Kanı çakıllanınca kadının, içinden söktüğü taşların eriyiğinde sağaltır hayatı. Bir yaşam bile olamayan bu hayatı taşın sabrında, suyun hafızasında, alevin titreyişinde sınar. Varolanlara boyun eğmez yaşamın varoluşu; sanat estetiğe, etik ahlaka, bedenin zekâsı aklın bedenine sığmaz ve bir varlık taşmasına dönüşür dil. Güzellik lanetli bir paydır ve tehlikeli bir masumiyetin tatlı şiddetiyle taçlandırılmalıdır. Bir varlık taşması olan Güzellik Suçları, akla boyun eğmeyen bedenin ve ruhun, meleksi güzelliğe teşne olmayan eyleyişin romanıdır.
Tadımlık
“Hayatla sınanıyordu, değişmeyen tek şey değişimdir, diye özetlenen yasa. Doğal olarak, ben de o günlerin Neslişah’ı değildim elbette.
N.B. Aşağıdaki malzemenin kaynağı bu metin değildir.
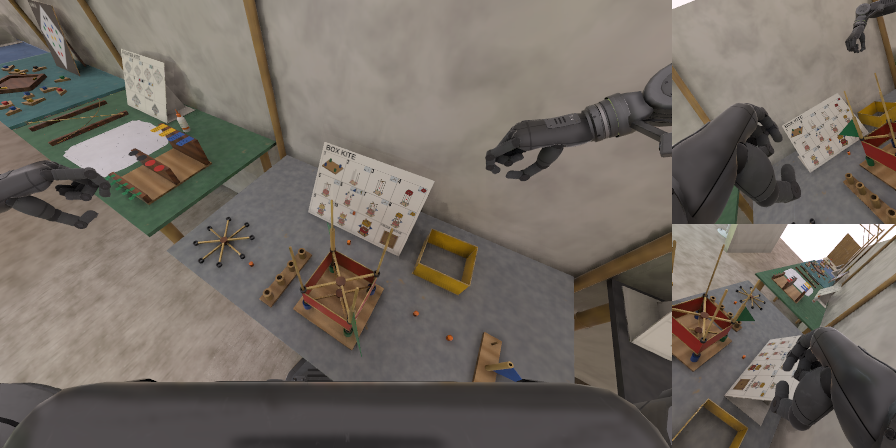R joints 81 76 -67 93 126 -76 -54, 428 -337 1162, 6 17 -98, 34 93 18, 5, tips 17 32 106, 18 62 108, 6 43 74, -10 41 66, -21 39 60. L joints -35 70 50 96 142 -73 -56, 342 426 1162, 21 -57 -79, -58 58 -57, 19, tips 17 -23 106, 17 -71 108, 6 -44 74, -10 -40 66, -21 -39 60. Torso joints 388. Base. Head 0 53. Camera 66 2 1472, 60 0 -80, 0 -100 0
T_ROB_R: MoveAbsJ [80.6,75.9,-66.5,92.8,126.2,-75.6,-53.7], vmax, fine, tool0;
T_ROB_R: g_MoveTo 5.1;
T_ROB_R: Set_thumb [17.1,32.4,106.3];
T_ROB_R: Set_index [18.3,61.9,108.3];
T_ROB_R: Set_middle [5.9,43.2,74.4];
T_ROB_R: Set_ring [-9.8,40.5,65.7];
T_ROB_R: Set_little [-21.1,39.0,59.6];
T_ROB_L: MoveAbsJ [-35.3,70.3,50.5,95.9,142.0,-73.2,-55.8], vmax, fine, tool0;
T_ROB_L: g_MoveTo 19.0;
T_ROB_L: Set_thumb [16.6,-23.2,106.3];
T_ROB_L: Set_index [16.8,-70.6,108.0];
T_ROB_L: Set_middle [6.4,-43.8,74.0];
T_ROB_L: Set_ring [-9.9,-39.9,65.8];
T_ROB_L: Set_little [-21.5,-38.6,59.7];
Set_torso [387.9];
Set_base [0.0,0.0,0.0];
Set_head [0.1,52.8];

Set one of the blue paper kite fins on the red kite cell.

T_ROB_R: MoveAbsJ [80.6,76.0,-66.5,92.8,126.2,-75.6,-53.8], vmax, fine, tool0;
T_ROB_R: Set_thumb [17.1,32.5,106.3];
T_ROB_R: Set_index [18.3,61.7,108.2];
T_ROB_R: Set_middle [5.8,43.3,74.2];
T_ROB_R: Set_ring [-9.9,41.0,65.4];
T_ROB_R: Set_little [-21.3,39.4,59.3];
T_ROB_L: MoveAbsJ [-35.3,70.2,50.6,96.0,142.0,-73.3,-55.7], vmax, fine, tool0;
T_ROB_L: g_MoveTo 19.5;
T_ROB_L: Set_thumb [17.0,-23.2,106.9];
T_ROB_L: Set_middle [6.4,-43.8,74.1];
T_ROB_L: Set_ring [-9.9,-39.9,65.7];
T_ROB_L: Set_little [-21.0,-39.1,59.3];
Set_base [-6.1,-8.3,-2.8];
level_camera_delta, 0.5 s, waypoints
Aynı suya ikinci kez girilmeyeceği gerçeğinin beden bulmuş haliydim ben. (…) Bütün sözcüklerimiz geceye bulanmış. Sözcüklerin gerçek anlamını karanlık örtmüş ve varlığın karanlık yüzüne bakıyoruz. Zaman, kesikler atarak geçiyor etimizden. (…) Hazırım bütün sonlara, hazırım sana, seninim işte. Vur beni sana. Hayali iste benden. Düşü, yasağı iste. Günah, haram, suç, ayıp iste; bizim olsun ne varsa. Günah taçımız, suç tahtımız olsun. Kapanalım kendimize. Cehennemin kral yoluna girelim. Tam olalım, insan olalım bu gece. Meleksi geçmişimizden bir leke kalmasın karanlığımızda. Bu gece oluşumuzun karanlık yüzüne
bakalım, görelim gecenin koynundaki kara güneşimizi.”